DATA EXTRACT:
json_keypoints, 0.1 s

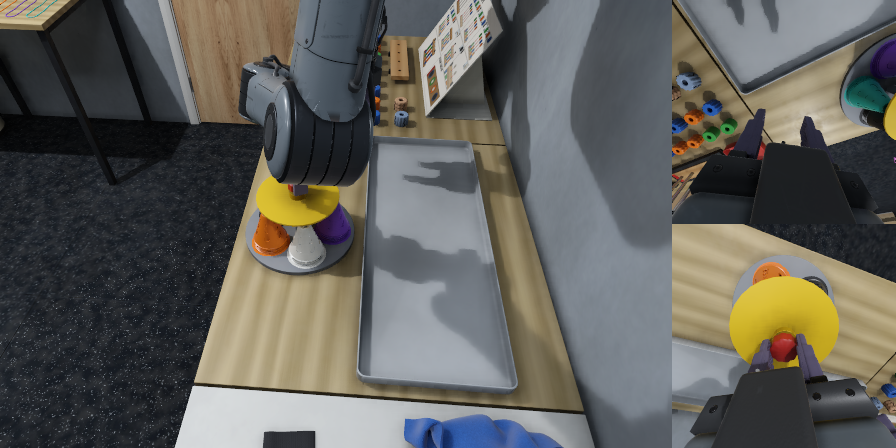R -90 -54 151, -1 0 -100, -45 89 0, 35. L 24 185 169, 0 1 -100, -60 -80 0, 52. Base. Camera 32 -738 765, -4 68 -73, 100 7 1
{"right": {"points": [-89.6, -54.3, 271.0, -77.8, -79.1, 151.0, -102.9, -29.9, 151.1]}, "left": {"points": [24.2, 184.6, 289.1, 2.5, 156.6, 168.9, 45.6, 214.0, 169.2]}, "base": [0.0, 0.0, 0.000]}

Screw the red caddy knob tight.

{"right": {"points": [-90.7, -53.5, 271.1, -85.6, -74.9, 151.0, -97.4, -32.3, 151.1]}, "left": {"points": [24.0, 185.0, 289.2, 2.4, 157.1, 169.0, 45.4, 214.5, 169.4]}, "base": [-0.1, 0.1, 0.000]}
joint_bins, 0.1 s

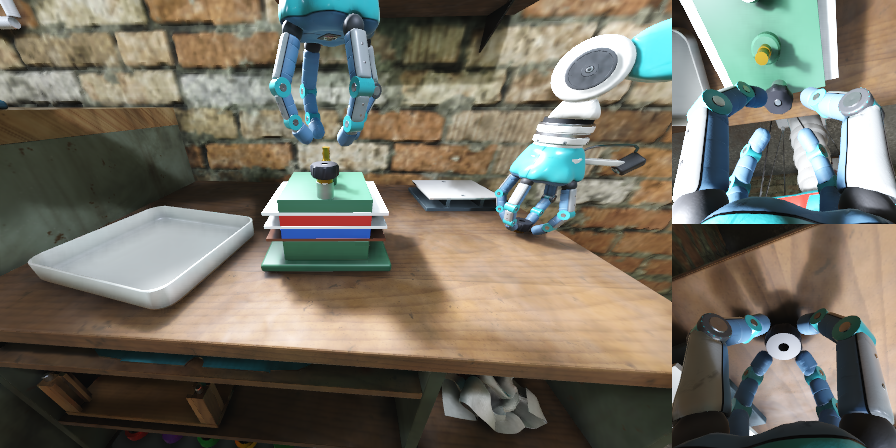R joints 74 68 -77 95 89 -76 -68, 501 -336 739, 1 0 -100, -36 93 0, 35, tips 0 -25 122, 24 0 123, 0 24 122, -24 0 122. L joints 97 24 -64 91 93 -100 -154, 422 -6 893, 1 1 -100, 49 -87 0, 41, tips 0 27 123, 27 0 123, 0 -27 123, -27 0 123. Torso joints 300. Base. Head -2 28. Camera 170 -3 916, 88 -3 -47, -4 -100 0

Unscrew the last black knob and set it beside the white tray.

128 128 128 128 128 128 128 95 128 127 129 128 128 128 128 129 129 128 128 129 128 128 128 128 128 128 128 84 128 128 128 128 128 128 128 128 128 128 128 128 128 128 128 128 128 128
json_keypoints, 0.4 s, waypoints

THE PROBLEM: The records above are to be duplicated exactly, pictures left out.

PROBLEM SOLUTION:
json_keypoints, 0.1 s

R -90 -54 151, -1 0 -100, -45 89 0, 35. L 24 185 169, 0 1 -100, -60 -80 0, 52. Base. Camera 32 -738 765, -4 68 -73, 100 7 1
{"right": {"points": [-89.6, -54.3, 271.0, -77.8, -79.1, 151.0, -102.9, -29.9, 151.1]}, "left": {"points": [24.2, 184.6, 289.1, 2.5, 156.6, 168.9, 45.6, 214.0, 169.2]}, "base": [0.0, 0.0, 0.000]}

Screw the red caddy knob tight.

{"right": {"points": [-90.7, -53.5, 271.1, -85.6, -74.9, 151.0, -97.4, -32.3, 151.1]}, "left": {"points": [24.0, 185.0, 289.2, 2.4, 157.1, 169.0, 45.4, 214.5, 169.4]}, "base": [-0.1, 0.1, 0.000]}
joint_bins, 0.1 s

R joints 74 68 -77 95 89 -76 -68, 501 -336 739, 1 0 -100, -36 93 0, 35, tips 0 -25 122, 24 0 123, 0 24 122, -24 0 122. L joints 97 24 -64 91 93 -100 -154, 422 -6 893, 1 1 -100, 49 -87 0, 41, tips 0 27 123, 27 0 123, 0 -27 123, -27 0 123. Torso joints 300. Base. Head -2 28. Camera 170 -3 916, 88 -3 -47, -4 -100 0

Unscrew the last black knob and set it beside the white tray.

128 128 128 128 128 128 128 95 128 127 129 128 128 128 128 129 129 128 128 129 128 128 128 128 128 128 128 84 128 128 128 128 128 128 128 128 128 128 128 128 128 128 128 128 128 128
json_keypoints, 0.4 s, waypoints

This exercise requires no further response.